They are all presidential candidates who have managed to qualify for the ballot in Michigan. They represent the U.S. Taxpayers Party, the Libertarian Party, the Natural Law Party and the Greens.
They all have something in common. They are all going to lose, and lose very badly, if the polls and historical trends are accurate. Thanks to the excitement over the major party candidates this year, I would be surprised if any of them got even one percent of the vote.
Their ideologies are very different. Chuck Baldwin thinks John McCain is too far left, and Cynthia McKinney thinks Barack Obama is too far to the right. However, the third parties do agree they are not getting a fair shake from the system.
I know this in part because my excellent assistant, Colleen Castle, discovered something called the Michigan Third Parties Coalition Website, where all these parties are attempting to make common cause in the interest of fairness.
Here’s an excerpt from their manifesto, all of it true:
Under the present Michigan election law, it is impossible for a new party to nominate any candidates for the ballot without spending tens of thousands of dollars on a statewide ballot access drive – an often impossible task for third parties (without) corporate financial backing … Minor parties that have been able to qualify for ballot access in Michigan are threatened each election with the possibility of losing (it). At the same time, the plurality voting system used in all Michigan elections leads voters to feel compelled to vote for one of the major party candidates … or else “waste” their vote.
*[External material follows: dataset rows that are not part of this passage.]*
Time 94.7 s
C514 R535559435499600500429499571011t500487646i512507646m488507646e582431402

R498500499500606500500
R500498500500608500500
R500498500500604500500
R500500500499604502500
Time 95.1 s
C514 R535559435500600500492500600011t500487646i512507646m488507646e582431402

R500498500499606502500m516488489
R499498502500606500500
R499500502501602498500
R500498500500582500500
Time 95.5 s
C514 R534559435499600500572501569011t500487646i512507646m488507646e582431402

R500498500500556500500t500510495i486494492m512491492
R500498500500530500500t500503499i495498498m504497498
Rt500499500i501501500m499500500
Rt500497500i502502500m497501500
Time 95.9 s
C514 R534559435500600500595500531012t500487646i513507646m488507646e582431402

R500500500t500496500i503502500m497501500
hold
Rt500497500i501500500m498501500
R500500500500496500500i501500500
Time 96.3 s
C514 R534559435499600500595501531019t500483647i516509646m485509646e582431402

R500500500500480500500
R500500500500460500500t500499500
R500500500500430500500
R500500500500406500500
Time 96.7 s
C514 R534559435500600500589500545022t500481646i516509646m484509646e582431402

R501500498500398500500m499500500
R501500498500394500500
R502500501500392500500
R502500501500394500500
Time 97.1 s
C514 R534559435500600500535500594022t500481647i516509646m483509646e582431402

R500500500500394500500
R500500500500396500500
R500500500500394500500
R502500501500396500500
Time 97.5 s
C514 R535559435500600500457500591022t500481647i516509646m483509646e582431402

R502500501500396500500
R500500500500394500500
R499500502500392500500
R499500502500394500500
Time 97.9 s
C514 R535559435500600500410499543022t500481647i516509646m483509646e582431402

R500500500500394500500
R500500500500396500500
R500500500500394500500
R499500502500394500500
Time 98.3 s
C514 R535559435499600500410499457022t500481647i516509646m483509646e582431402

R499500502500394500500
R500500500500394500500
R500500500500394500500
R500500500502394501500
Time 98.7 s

What third parties would really like is something called “IRV,” for Instant Runoff Voting. That’s a system under which you would cast two votes, for your first and second choices.
If your first choice finishes out of the money, your vote would go to your second choice. Had this option been available nationally in 2000, two things would have happened.
Ralph Nader would have gotten more first-round votes than the two and half percent he in fact achieved, and the presidential election would have been won by Al Gore.
Naturally, Republicans wouldn’t have liked that idea at all -- any more than Democrats would have in 1992, when it might have reelected George Bush the First. Someday, I think it is conceivable that a third-party candidate could be elected president.
Theodore Roosevelt made a good run at it in 1912, finishing a strong second and carrying Michigan, among other states. But if a third-party candidate ever does win, he or she will almost certainly have to make common cause with one of the major parties.
Otherwise, they would never get anything through Congress. To paraphrase Winston Churchill, our two-party system of democracy is the worst there is. Except, that is, for all the others that have been tried.
IRV is a bullshit idea which dilutes the civil rights ideal of one person one vote..
IRV is a notion for losers and 2nd hand leaders who did not have the substance to inspire the will of the people to vote for them..
IRV is not cutting edge nor progressive it is a derivative idea which will has no value and deserves being ignored..
Nader is a tired old bigot whose contempt for people of color makes him backward and underdeveloped..Nader what a joke..
Posted by: Thrasher | October 29, 2008 at 02:54 PM
Well, I for one wish that IRV existed. Though in fairness, I don't think it should just be a first and second choice - I think you'd have to rank all of the candidates.